Field Observations of the Bering Sea Ice Edge Properties during March 1979

Abstract
During March 1979 field observations in the Bering Sea show that because of the interaction of winds and ocean swell with the ice, the ice edge divides into three distinct zones. First, adjacent to the open ocean is an “edge" zone, 1–15 km in width, which consists of heavily rafted and ridged floes with thicknesses of 1–5 m and measuring 10–20 m on a side. Second is a “transition” zone measuring ∼5 km in width, which consists of rectangular ice floes with thicknesses of ∼0.5 m and measuring 20–40 m on a side. Third is the “interior” zone, which extends over hundreds of kilometers and consists of very large, relatively flat floes with thicknesses of ∼0.3 m.
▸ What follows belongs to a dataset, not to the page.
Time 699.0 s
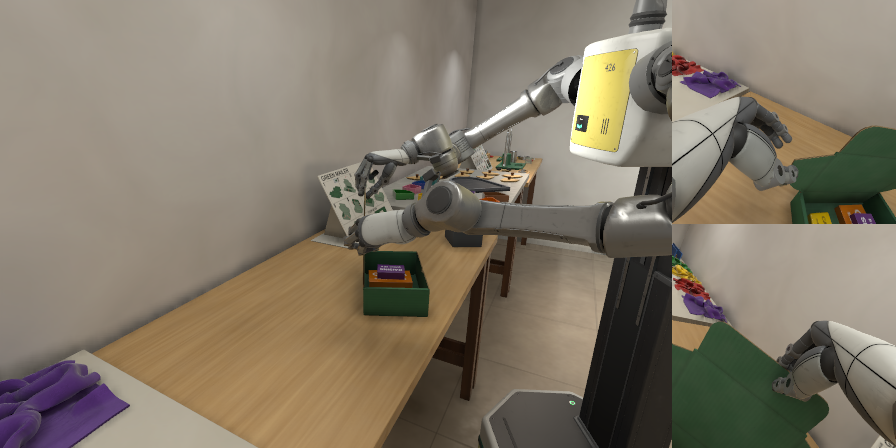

In the edge zone the incident swell causes the floes to fracture, raft and form pressure ridges, resulting in small thick floes. In the transition zone the swell amplitude is reduced to the point that the floes fracture in a rectangular pattern with very little rafting or ridging taking place. In the interior zone the swell amplitude is further reduced such that the waves propagate without fracturing the ice, so that the floes have horizontal dimensions of kilometers. Because of this ice distribution, when strong winds blow off the ice, bands of ice floes form at the ice edge. The reason bands form is that the edge zone ice has a large aerodynamic drag due to the heavy rafting and ridging, so that this ice moves downwind ahead of the rest of the pack. Once this ice moves away from the pack, the combination of aerodynamic drag plus the absorption of wind wave and swell energy leads to the band formation. We observed that these bands, which are on the order of 1 km wide and 10 km in length, move south into warmer water until they melt.